The company’s Fiscal 2015 annual operating plan is focused on executing the phase out production of the NABI bus models from the Anniston, AL, facility and transition to the Xcelsior bus platform. The transition is proceeding in accordance with management’s plans and is targeted to be completed during the second half of 2015. Management expects the transition to allow for improvement in competiveness by leveraging combined bus volume, production and purchasing for greater efficiencies. Management further expects to streamline design, sourcing, and overhead for better product control. The transition is also anticipated to enable product enhancements and optimize aftermarket support to better serve customer needs and involves a transition to common information technology infrastructure. The company believes customers will benefit from the enhancements that result from its focus on a single heavy-duty platform.

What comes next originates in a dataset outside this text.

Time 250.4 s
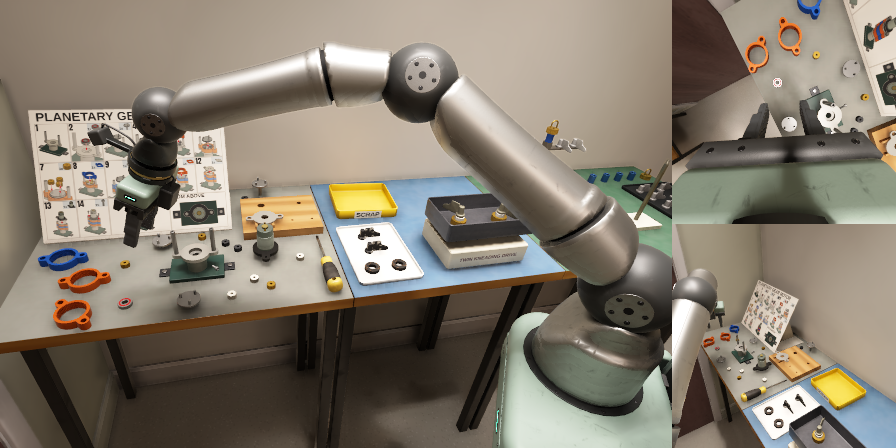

Throughout the transition process, management expects to invest approximately $20.0 million in direct operating costs and capital expenditures to complete the transition, utilizing operating cash flow and current credit facilities. As of December 28, 2014, the company had incurred $3.1 million of costs. Management anticipates these direct operating and capital expenditures will be paid back through captured cost reductions and synergies within approximately two to three years. Currently, the annualized savings are $11.9 million.

Management believes pricing in certain types of bus competitions has normalized and expects that bus margins realized during Fiscal 2015 will be on average higher than those realized during Fiscal 2014. Management continues to pursue cost and overhead savings as a result of its decision to focus exclusively on the Xcelsior platform and its Operational Excellence initiatives. Management anticipates that bus margins for Fiscal 2015 should mitigate the loss of Adjusted EBITDA derived from the company’s ITCs, which were substantially all realized during Fiscal 2014.

The aftermarket parts revenue generated from CTA mid-life upgrade program represented 14.8% of the total aftermarket revenue during Fiscal 2014. This stream of revenue is expected to conclude by June 2015. Management forecasts core aftermarket parts revenue growth at approximately 5% during Fiscal 2015.

As at the date of this release, the company has filled approximately 80% of its Fiscal 2015 planned production schedule, which is similar to last year at this time. Fiscal 2015 however, has a higher production rate than the previous year. The New Flyer backlog and orders anticipated to be awarded by customers under new procurements are expected to enable the company to continue to operate at a corporate average line entry rate of approximately 51 EUs (including MiDi) per production week for Fiscal 2015 as the company executes on the rationalization of the NABI Bus product lines to the Xcelsior platform. Production rates may vary from quarter to quarter due to sales mix and the introduction of the Xcelsior in the Anniston, AL, facility.